Goetz case -- the right forum

THE American legal system at its best is a neutral arbiter. That is, it seeks to penetrate beyond the contesting personal vantagepoints and popular emotions of the moment to reach the essential finding that involves parties to a dispute. It is out of this more precise reconstruction of events -- and discarding of falsehood -- that a sense of fairness, of justice, can be applied to the details of a particular case. In this sense, it is appropriate that the so-called ``Goetz case'' will now go before a jury.

Mr. Goetz himself says that will be the ``best thing.'' Bernhard Goetz, it will be recalled, is the self-employed New York engineer who admits shooting four youths during an alleged robbery attempt on an IRT subway train. He contends that he acted out of self-defense. The alleged assailants, meanwhile, one of whom was severely injured by Mr. Goetz, maintain that Goetz deliberately shot them without provocation. A first grand jury had charged Goetz only with an illegal weapons offense. Now, after reportedly obtaining new evidence -- including, apparently, a new witness -- Manhattan District Attorney Robert Morgenthau has brought the matter before a second grand jury, which has indicted Mr. Goetz on four charges of attempted murder. Two of the youths who went before the grand jury were given immunity from prosecution.

What is unfortunate about the Goetz case -- beyond, of course, the tragic details about the incident itself -- is that it has become a symbol to so many people about larger issues of law and order in American society. Political leaders of all ideological persuasions have commented on the case. The media has used the shooting for its own ends. Ethnic and racial overtones have entered into public discussion of the incident, since Mr. Goetz is white and the four youths are black.

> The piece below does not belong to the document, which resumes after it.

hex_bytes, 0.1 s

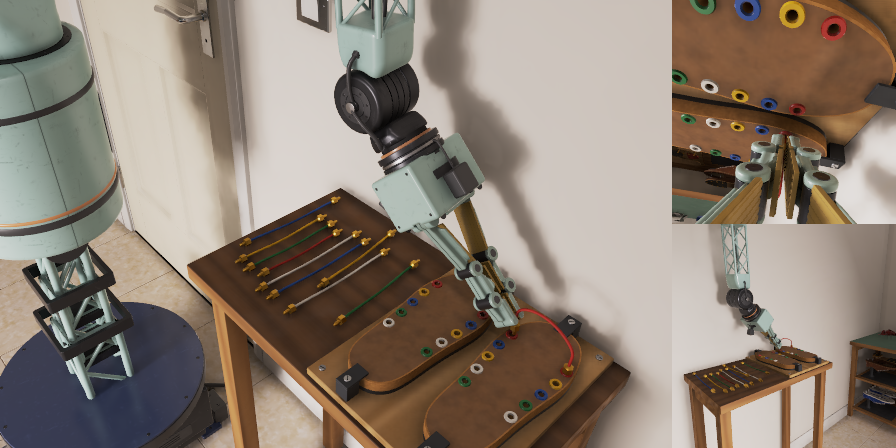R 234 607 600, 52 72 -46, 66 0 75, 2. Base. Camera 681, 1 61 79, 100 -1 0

Many New Yorkers, and many Americans elsewhere, see the case as symbolizing a breakdown in law and order in America's cities and the need for individuals to take bold actions to defend themselves. Others see the case as illustrating what can happen when an unchecked vigilante mentality accompanies a widespread possession of handguns by Americans. And so on.

In part the case is about all these issues.

But it is important to keep the incident in proportion -- that it is a unique, particular incident involving particular individuals.

The Goetz case's implications will become more apparent as the facts in the case are impartially weighed by a jury in a legal setting -- not in the media, or on the streets of public emotion.